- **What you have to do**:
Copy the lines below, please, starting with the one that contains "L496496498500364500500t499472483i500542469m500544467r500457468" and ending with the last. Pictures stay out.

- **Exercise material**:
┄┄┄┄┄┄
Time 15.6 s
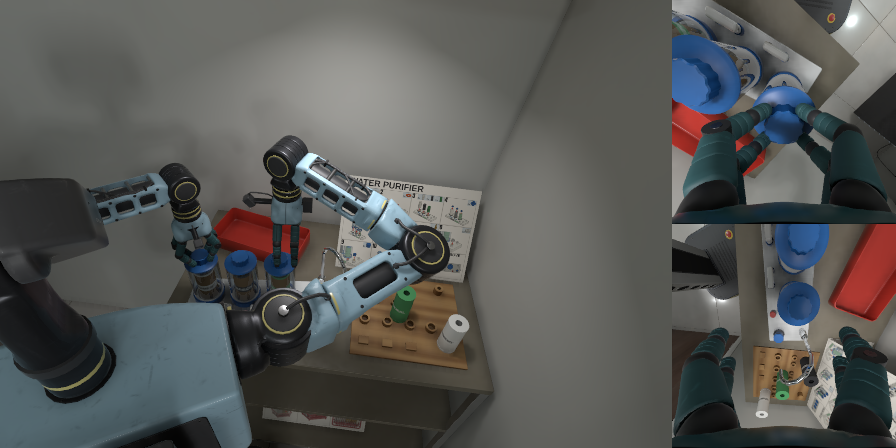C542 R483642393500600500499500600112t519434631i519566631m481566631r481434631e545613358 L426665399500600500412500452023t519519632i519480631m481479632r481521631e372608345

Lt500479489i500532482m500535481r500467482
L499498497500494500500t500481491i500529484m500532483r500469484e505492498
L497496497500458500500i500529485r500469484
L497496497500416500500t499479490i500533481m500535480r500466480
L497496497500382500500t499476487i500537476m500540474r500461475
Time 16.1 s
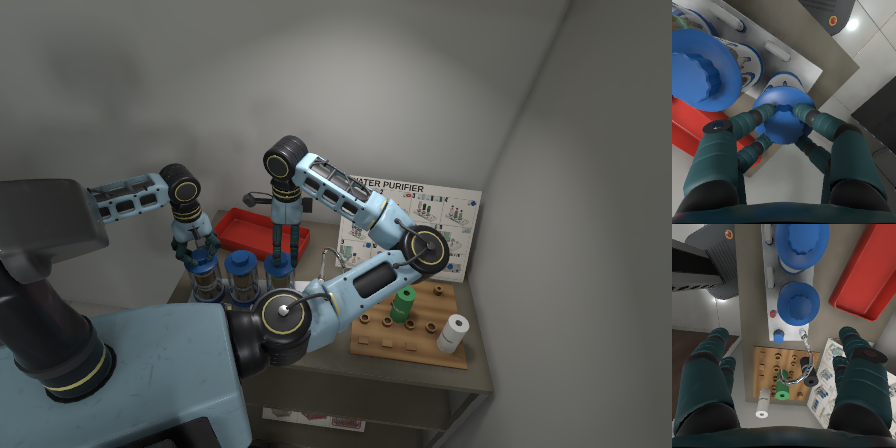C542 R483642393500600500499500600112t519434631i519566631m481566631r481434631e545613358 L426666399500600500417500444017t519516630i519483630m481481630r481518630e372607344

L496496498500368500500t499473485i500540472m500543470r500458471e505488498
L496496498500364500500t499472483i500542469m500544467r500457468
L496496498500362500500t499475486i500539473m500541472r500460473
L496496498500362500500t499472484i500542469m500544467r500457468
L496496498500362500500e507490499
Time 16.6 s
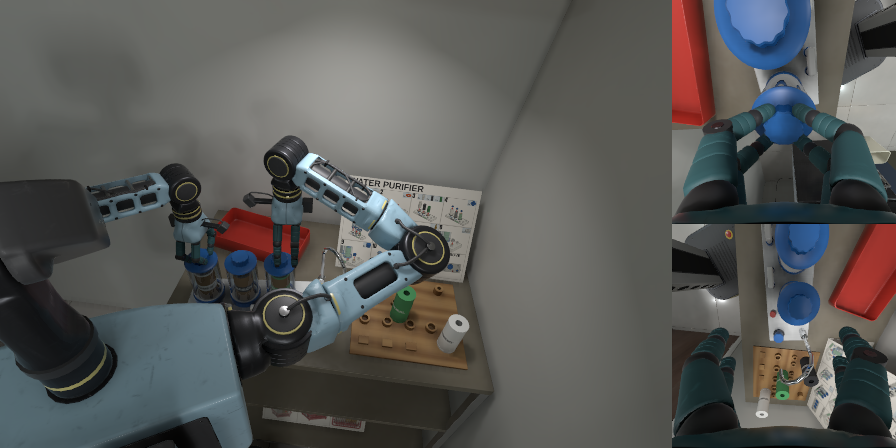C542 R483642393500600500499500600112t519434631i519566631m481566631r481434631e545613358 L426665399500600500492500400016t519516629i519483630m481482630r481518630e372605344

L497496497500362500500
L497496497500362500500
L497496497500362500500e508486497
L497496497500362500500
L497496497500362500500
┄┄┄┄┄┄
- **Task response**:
L496496498500364500500t499472483i500542469m500544467r500457468
L496496498500362500500t499475486i500539473m500541472r500460473
L496496498500362500500t499472484i500542469m500544467r500457468
L496496498500362500500e507490499
Time 16.6 s
C542 R483642393500600500499500600112t519434631i519566631m481566631r481434631e545613358 L426665399500600500492500400016t519516629i519483630m481482630r481518630e372605344

L497496497500362500500
L497496497500362500500
L497496497500362500500e508486497
L497496497500362500500
L497496497500362500500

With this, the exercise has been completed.